Ничего другого ему не оставалось. Капитан подошел к кровати, сдернул постель, скатал ее комом на полу, перевернул матрас. Ничего! Подошел к шкафу; платья, купальники, юбки, блузки, белье разлетелись по комнате. Последними медленно опустились парео, окутав картину разорения цветным покровом. Ничего! Ванная. Кремы, духи, тушь для ресниц посыпались в раковину. Жандарм вытряхнул все из косметички, но и на этот раз не нашел того, что искал.
Быстрым шагом вернулся в комнату, схватил с прикроватного столика единственную книгу, «Вдали от покоренных городов», пролистал страницы так стремительно, что казалось, будто книга вот-вот взлетит, но вместо этого она приземлилась на перевернутый матрас. Из нее выскользнула фотография — двое аккуратно одетых и причесанных детей, примерно шести и восьми лет, на обороте одиннадцать слов.

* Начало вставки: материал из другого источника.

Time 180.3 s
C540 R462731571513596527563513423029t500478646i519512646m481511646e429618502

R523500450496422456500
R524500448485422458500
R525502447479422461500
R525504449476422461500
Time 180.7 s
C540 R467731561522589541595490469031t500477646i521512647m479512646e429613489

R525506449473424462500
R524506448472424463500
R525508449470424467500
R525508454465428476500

Он должен был найти что-то еще. Элоиза не могла не оставить в бунгало другой улики.
Когда любят, когда так любят, одной фотографией не ограничиваются.
Моя бутылка в океане
Глава 24
Дверь кухни открывается. Я жду, что появится Майма, начинаю надеяться, что она радостно закричит: «Ты куда подевался, мой капитан? Клем, мне надо с тобой поговорить!»

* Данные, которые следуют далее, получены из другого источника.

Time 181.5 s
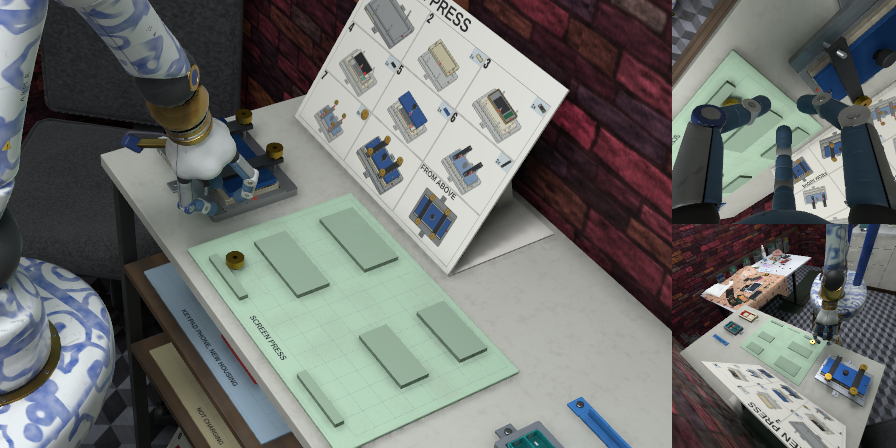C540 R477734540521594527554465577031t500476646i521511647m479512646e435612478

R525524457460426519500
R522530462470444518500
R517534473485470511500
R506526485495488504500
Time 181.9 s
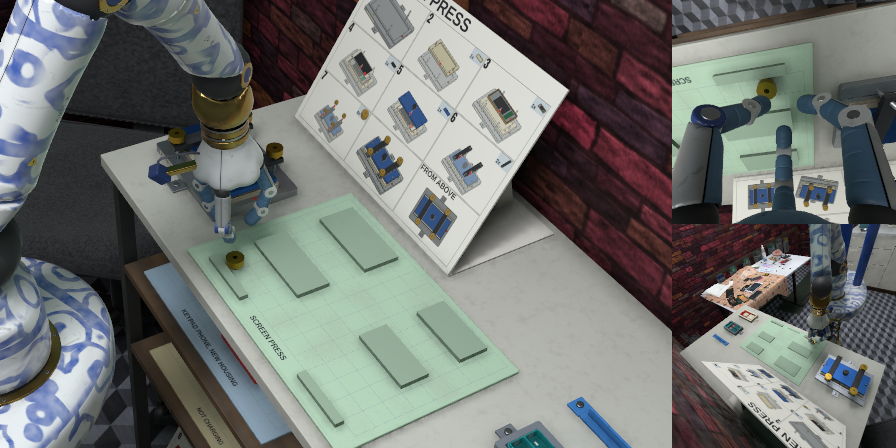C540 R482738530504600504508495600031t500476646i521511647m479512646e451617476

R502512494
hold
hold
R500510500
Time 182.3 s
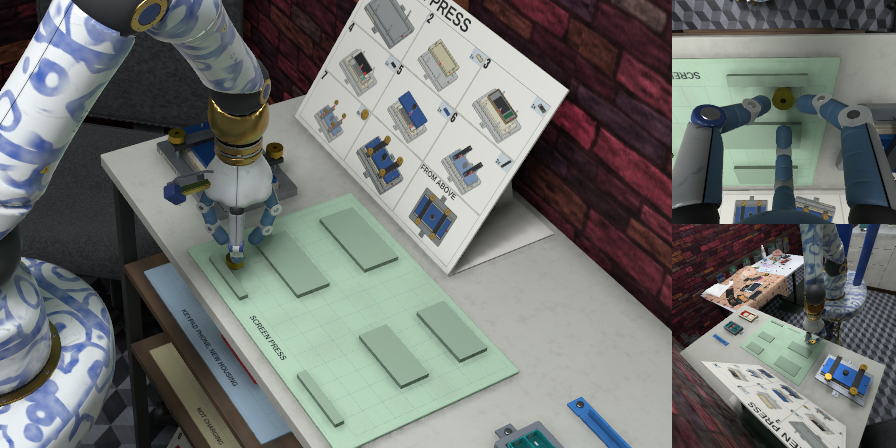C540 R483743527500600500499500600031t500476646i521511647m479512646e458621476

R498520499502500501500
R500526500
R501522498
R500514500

Глаз не свожу с открытой двери.
Появляется только Танаэ. Лицо замкнутое. С тех пор как поселилась в «Опасном солнце», я неизменно вижу Танаэ хлопочущей, деятельной, эта женщина из тех, что гребут быстрее потока жизни, чтобы их не унесло течением, всегда с тряпкой в руке, с щеткой, на губах улыбка, наготове слово для каждого, такая женщина написала бы:
Мне незнакома Танаэ, вставшая сейчас перед нами. За спиной у нее стоят По и Моана. Безмолвные, будто застывшие.
— Мы уходим, — только и произносит хозяйка гостиницы.
Я не ослышалась?
— Мы уходим, — повторяет Танаэ. — Мы приготовили на кухне все, что надо. Вы знаете, где взять стаканы, приборы и тарелки. Вы справитесь.
Где Майма?
Танаэ едва заметно кивает По и Моане, и те следом за ней идут к выходу. Лицо хозяйки «Опасного солнца» окончательно каменеет. Мана гнева, унаследованная от тридцати поколений воительниц.
— Я уведу своих девочек в безопасное место, здесь уже хватает смертей. Только вы две и остались. Можете поубивать друг дружку, если вам угодно. У вас есть три часа, на этот раз капитан не соврал, он в самом деле вызвал полицию с Таити.
Где Майма?
Танаэ открывает дверь, пропускает вперед По и Моану, выходит сама, дверь за собой не закрывает. Свет врывается в комнату стремительно, будто солнце проспало и теперь исправляет свою оплошность. Слепящее. Яростное.
Последние слова Танаэ звучат у меня в голове.